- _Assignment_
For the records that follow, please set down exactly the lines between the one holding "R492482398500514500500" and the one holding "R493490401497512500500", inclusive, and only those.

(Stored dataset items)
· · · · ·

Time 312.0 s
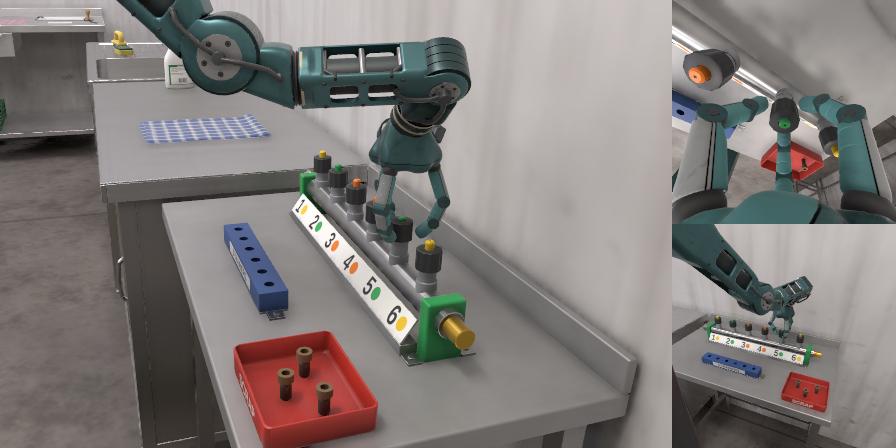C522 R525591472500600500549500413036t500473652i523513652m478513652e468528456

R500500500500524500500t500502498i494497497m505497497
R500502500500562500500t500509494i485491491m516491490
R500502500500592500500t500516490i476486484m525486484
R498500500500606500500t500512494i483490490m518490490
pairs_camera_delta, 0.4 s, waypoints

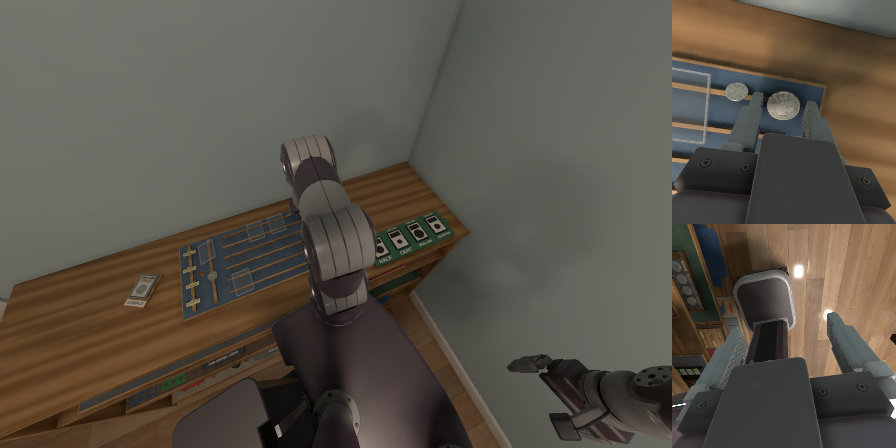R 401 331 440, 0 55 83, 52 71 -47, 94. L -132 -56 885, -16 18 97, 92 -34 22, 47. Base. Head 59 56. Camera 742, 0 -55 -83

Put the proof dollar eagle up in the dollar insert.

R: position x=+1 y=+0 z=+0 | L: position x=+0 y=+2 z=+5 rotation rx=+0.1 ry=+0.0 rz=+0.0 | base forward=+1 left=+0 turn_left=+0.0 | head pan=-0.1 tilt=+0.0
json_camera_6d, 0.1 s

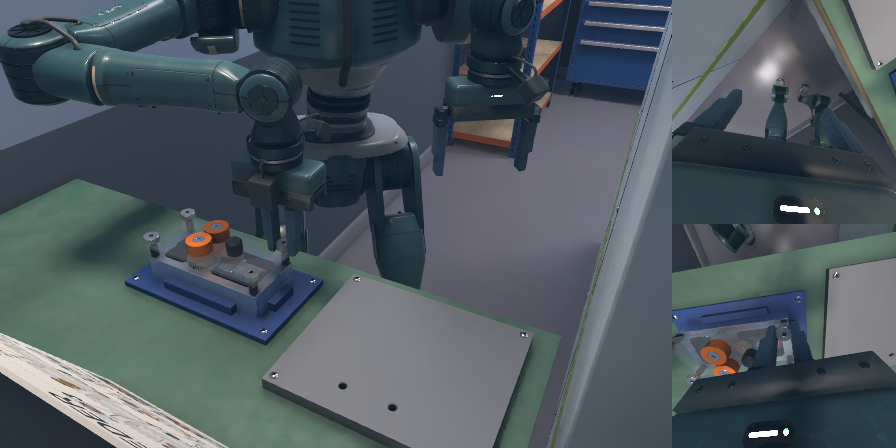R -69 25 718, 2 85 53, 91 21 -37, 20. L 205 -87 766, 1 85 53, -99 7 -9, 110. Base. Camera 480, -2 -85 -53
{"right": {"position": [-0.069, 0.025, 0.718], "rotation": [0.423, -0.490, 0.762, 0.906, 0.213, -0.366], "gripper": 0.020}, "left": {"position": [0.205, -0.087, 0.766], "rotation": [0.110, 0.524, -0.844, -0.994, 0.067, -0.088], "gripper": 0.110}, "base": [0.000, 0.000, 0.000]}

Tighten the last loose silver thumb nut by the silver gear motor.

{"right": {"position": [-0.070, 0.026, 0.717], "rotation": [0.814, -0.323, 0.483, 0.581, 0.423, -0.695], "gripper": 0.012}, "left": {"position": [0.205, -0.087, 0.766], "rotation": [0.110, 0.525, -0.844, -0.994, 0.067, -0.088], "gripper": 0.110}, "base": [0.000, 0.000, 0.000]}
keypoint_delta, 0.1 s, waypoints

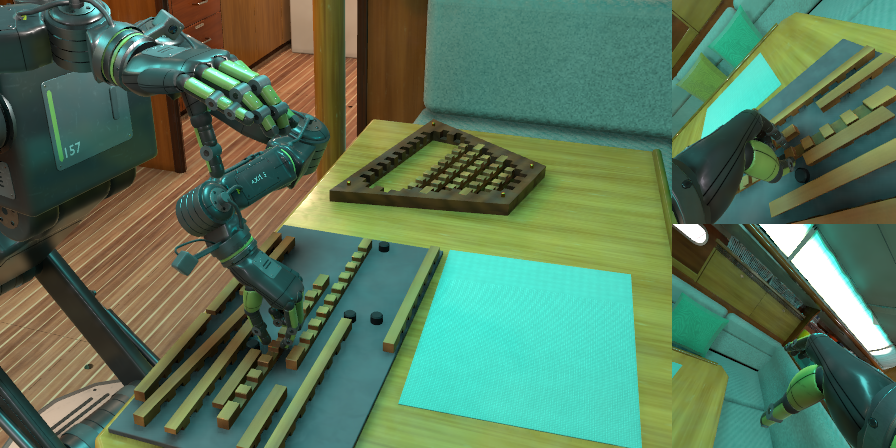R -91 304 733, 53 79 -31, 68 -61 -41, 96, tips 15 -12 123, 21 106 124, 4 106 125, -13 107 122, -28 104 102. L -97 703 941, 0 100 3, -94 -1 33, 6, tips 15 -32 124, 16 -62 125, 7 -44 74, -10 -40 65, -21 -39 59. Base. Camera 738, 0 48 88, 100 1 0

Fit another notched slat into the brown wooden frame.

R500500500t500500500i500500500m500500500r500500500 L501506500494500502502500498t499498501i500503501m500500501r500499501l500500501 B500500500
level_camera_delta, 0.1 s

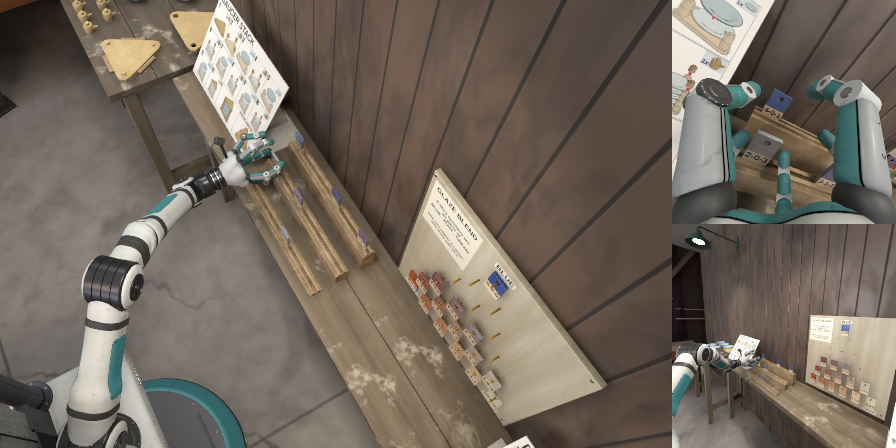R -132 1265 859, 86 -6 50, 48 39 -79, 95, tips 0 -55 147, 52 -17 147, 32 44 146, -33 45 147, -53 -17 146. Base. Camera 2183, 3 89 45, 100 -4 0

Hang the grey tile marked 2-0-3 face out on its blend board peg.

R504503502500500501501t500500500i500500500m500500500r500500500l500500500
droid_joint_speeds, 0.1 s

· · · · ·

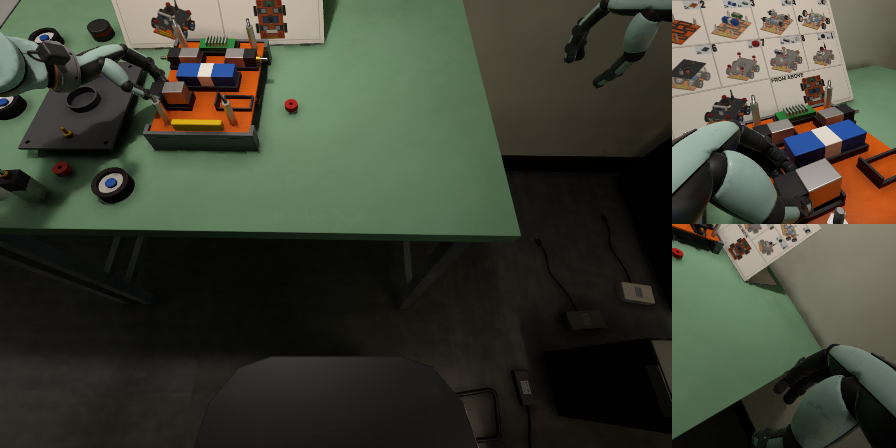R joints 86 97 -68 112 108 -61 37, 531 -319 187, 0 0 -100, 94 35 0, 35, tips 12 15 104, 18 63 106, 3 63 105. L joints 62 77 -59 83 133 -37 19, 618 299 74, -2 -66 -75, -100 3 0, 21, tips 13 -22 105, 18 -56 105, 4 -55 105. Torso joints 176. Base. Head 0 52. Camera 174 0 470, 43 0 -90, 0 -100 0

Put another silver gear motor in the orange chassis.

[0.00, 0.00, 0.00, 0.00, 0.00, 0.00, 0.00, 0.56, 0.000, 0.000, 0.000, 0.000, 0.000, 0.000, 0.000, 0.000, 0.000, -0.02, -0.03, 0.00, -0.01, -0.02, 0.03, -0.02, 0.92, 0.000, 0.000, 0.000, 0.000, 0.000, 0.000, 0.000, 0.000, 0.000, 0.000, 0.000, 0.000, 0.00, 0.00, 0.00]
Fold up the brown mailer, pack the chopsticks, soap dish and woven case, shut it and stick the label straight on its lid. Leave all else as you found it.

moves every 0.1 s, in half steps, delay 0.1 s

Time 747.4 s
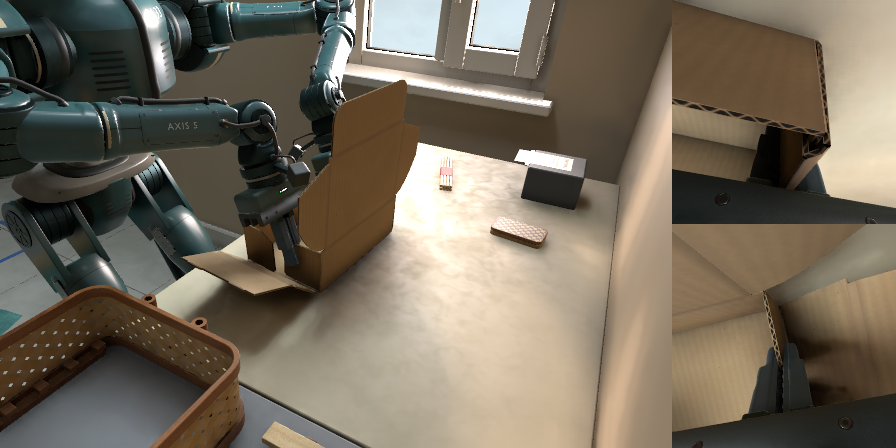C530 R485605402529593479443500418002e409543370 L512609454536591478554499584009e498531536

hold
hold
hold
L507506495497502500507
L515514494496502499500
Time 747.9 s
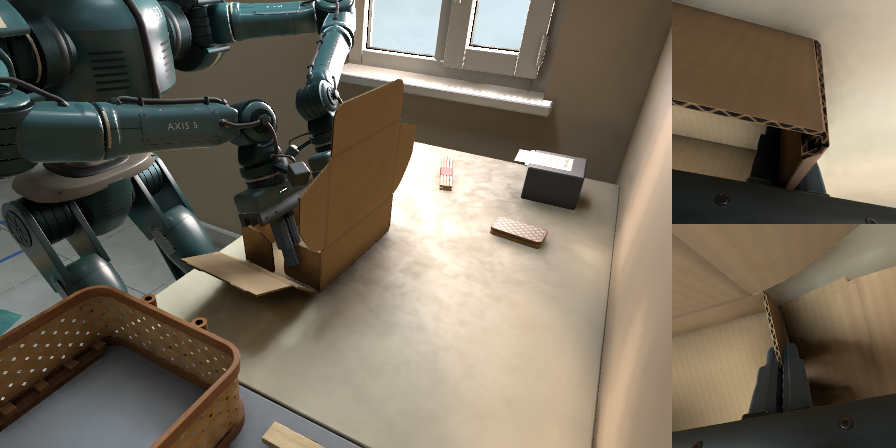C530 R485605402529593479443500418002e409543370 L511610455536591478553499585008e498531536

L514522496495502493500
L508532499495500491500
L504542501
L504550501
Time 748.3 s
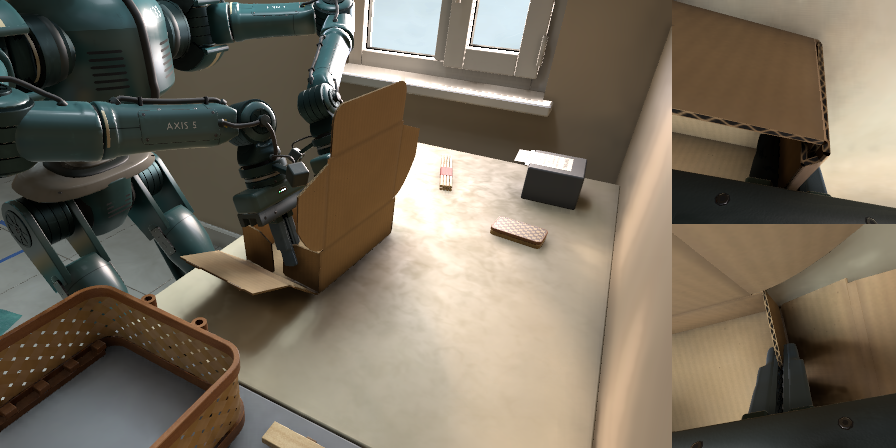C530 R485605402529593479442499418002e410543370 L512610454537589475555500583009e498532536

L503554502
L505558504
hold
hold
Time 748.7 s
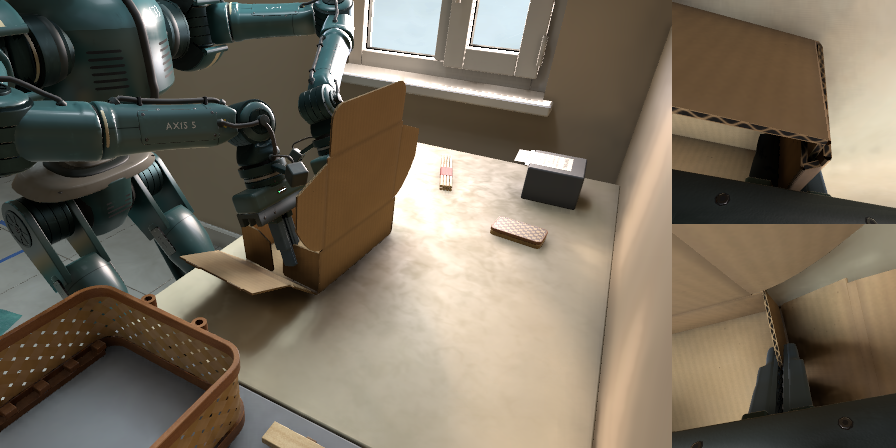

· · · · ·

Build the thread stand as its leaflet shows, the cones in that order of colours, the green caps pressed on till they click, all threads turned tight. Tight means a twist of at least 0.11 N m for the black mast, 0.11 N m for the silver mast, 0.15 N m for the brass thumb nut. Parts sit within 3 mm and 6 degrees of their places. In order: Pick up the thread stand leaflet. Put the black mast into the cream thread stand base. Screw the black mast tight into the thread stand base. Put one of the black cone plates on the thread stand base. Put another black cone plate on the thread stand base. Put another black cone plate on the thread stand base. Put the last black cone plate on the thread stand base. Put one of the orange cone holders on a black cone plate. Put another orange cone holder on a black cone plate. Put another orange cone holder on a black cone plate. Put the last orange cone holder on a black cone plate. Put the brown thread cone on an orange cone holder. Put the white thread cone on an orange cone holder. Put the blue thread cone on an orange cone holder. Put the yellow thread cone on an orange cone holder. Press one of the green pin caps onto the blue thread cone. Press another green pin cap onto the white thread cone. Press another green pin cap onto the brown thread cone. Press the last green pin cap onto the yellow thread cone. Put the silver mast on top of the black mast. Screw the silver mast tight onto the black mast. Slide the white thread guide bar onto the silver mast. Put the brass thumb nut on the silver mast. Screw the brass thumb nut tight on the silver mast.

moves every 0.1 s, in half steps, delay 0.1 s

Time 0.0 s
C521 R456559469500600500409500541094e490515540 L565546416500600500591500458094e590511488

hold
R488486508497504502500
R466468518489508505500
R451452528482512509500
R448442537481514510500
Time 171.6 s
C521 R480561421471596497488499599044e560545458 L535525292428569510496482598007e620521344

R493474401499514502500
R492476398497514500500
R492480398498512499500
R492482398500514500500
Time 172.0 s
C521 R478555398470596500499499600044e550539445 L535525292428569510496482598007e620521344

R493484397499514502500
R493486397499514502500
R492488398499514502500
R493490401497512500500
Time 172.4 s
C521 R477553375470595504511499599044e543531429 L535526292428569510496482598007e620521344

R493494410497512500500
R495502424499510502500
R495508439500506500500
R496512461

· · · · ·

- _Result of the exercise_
R492482398500514500500
Time 172.0 s
C521 R478555398470596500499499600044e550539445 L535525292428569510496482598007e620521344

R493484397499514502500
R493486397499514502500
R492488398499514502500
R493490401497512500500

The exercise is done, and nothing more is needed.